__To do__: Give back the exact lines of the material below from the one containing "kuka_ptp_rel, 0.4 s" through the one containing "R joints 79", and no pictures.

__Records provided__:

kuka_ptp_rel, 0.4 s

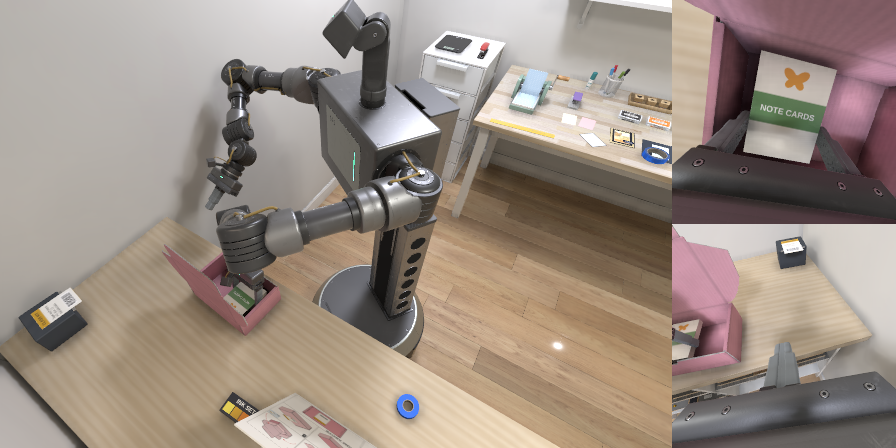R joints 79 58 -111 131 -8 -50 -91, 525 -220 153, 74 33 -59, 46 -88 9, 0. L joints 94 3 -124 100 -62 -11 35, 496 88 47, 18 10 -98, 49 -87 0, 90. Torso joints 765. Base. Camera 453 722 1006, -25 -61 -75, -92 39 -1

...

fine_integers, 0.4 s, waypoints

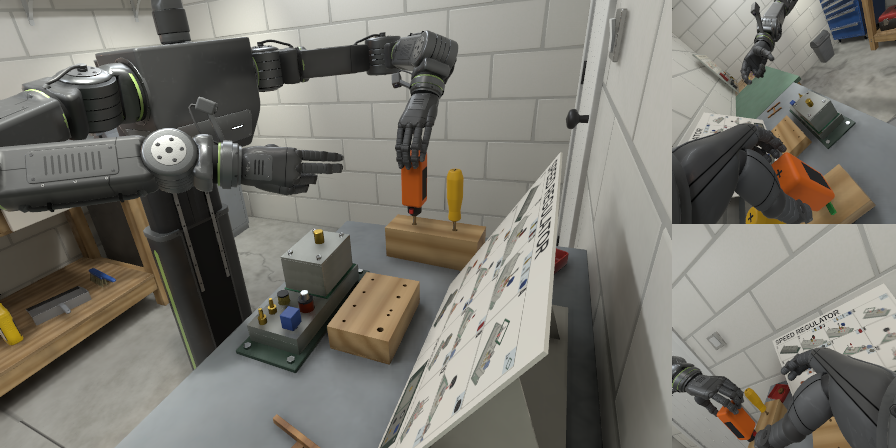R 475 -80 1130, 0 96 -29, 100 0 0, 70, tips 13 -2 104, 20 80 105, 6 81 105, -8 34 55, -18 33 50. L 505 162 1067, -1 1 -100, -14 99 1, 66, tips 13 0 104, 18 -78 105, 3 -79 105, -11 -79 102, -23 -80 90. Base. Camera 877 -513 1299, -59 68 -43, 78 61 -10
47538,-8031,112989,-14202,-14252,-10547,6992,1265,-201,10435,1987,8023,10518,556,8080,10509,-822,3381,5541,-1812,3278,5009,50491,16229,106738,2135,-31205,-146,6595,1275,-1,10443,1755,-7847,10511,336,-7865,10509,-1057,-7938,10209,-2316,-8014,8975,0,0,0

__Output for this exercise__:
kuka_ptp_rel, 0.4 s

R joints 79 58 -111 131 -8 -50 -91, 525 -220 153, 74 33 -59, 46 -88 9, 0. L joints 94 3 -124 100 -62 -11 35, 496 88 47, 18 10 -98, 49 -87 0, 90. Torso joints 765. Base. Camera 453 722 1006, -25 -61 -75, -92 39 -1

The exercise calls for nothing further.